Researching founders and companies raises privacy and compliance questions, especially in regulated markets like finance. To address this:

  • Use public data only: Agents should only access publicly available information (LinkedIn, news, SEC filings, etc.). No scraping private databases.
  • Comply with regulations: Understand SEC marketing rules if you're an investment adviser. Some research practices may require disclosure.
  • Data retention: Store agent outputs securely and delete them according to your data retention policy.
  • Audit trails: PADISO's security model logs all agent activity for audit purposes.

Agent Reliability

What happens if an agent crashes or gets stuck? PADISO's orchestration layer includes:

  • Automatic retries: If an agent fails, retry up to 3 times with exponential backoff.
  • Timeout handling: If an agent exceeds its time limit, terminate it gracefully and escalate.
  • Fallback agents: You can define backup agents that run if the primary agent fails.
  • Human escalation: If agents fail repeatedly, automatically escalate to a human reviewer.

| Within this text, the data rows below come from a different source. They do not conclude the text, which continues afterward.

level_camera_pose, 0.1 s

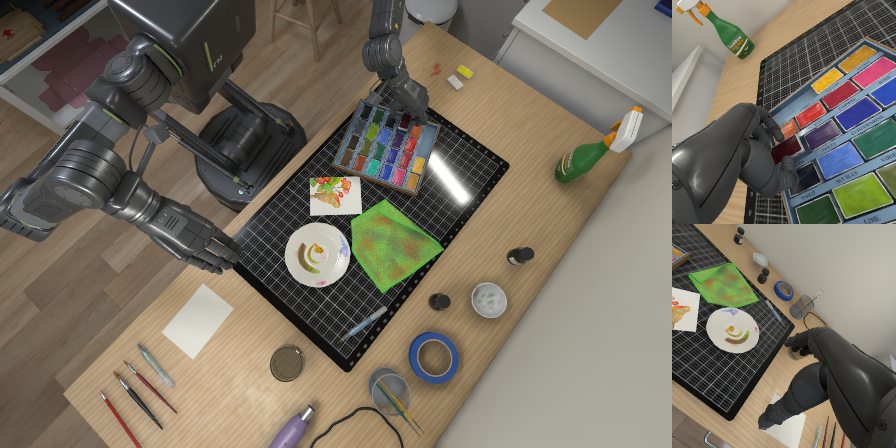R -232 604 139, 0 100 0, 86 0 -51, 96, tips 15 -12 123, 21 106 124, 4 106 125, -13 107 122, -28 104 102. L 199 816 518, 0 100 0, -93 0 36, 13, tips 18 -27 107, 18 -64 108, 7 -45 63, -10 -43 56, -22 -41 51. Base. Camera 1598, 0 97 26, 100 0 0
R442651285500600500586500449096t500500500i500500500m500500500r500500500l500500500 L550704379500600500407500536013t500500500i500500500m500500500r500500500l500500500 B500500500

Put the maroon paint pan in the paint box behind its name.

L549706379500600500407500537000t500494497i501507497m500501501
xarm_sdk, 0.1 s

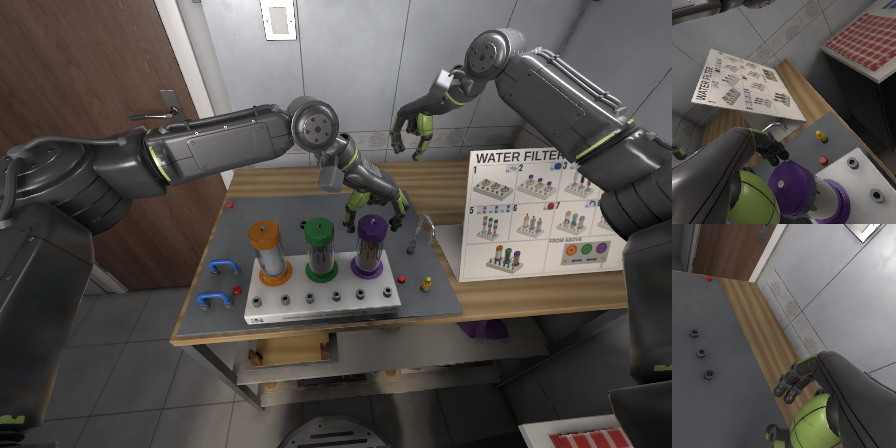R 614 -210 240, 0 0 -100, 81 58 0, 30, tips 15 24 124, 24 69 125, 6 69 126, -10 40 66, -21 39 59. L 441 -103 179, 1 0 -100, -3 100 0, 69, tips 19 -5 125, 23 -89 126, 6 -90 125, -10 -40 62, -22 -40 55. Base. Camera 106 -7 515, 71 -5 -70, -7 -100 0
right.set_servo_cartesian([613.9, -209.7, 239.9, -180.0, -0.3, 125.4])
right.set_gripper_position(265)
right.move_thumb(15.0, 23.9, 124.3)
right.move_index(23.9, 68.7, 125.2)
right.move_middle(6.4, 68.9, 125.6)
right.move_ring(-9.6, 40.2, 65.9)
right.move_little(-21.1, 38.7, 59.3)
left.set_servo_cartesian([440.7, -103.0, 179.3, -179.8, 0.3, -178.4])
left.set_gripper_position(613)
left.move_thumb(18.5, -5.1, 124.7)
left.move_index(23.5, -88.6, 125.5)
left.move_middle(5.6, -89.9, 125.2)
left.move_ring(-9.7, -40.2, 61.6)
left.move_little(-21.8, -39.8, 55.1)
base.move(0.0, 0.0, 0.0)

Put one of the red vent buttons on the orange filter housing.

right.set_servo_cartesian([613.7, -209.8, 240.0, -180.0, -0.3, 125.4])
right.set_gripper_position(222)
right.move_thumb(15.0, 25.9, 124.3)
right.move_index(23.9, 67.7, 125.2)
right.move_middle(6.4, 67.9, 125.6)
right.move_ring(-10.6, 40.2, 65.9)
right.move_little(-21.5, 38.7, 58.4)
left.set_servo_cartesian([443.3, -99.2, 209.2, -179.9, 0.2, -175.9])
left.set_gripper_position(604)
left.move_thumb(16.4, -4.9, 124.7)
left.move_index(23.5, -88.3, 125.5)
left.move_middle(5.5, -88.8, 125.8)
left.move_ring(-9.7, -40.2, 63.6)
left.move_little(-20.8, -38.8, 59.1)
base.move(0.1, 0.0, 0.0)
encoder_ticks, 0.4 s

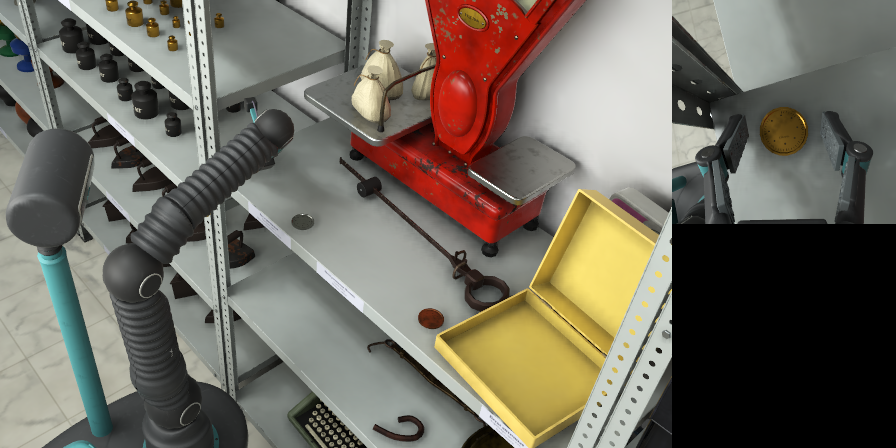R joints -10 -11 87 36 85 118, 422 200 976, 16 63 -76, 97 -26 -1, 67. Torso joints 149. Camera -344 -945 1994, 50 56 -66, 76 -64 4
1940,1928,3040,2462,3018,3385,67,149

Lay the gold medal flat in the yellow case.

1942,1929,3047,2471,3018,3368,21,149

Scaling Beyond Three Agents

Once you've validated the three-agent architecture, you can expand:

  • Add a financial analysis agent: Pull cap table data, burn rate analysis, and unit economics from company filings and databases.
  • Add a technology assessment agent: Evaluate the company's tech stack, architecture, and technical risk.
  • Add a team analysis agent: Research the full founding team, not just the founder. Look at co-founders, early hires, and advisors.
  • Add a customer research agent: Identify and research existing customers, gather case studies, and assess customer satisfaction.

Each additional agent adds 30-60 minutes to total diligence time but provides exponentially more insight. A five-agent team can complete comprehensive diligence in 4-6 hours.

The orchestration scales linearly. PADISO's pricing model charges per agent execution, so adding agents increases cost proportionally but doesn't add operational complexity.

Competitive Advantage: Why This Matters Now

Venture capital is moving fast. Firms that can evaluate deals in days instead of weeks have a structural advantage. They can move faster than competitors, respond to founder preferences quicker, and spot trends earlier.

Agent teams aren't a replacement for human judgment. They're a force multiplier. Partners still make the investment decision, but they make it with better information, faster. Analysts spend less time on grunt work and more time on analysis and relationship building.

For firms managing large portfolios or running portfolio support operations, agent teams are also operational leverage. An agent can monitor portfolio company metrics, flag risks, and identify upsell opportunities 24/7. That's something no human analyst can do.

Getting Started

Building a research agent team isn't a moonshot. It's a practical engineering project that takes 2-4 weeks from concept to production.

  1. Start small: Begin with the founder research agent. Get it working, test it on 10 historical deals, and validate the output quality.
  2. Add the second agent: Once founder research is solid, add market research. Test the two-agent team together.
  3. Add the third agent: Once you're confident in the first two, add reference outreach.
  4. Monitor and iterate: Run the team on new deals, collect feedback from partners and analysts, and refine prompts and tool access.
  5. Scale: Once the core team is solid, expand to additional agents or additional use cases (portfolio monitoring, sourcing, etc.).

PADISO's documentation includes templates and examples for building agent teams in venture capital. The platform handles the orchestration, monitoring, and scaling. You focus on defining agent behavior and integrating with your tools.

The future of venture capital is agent-assisted diligence. Firms that build and deploy agent teams now will have a significant advantage over those that wait. The economics are clear, the technology is mature, and the use case is proven.

Start with research agents. Expand from there.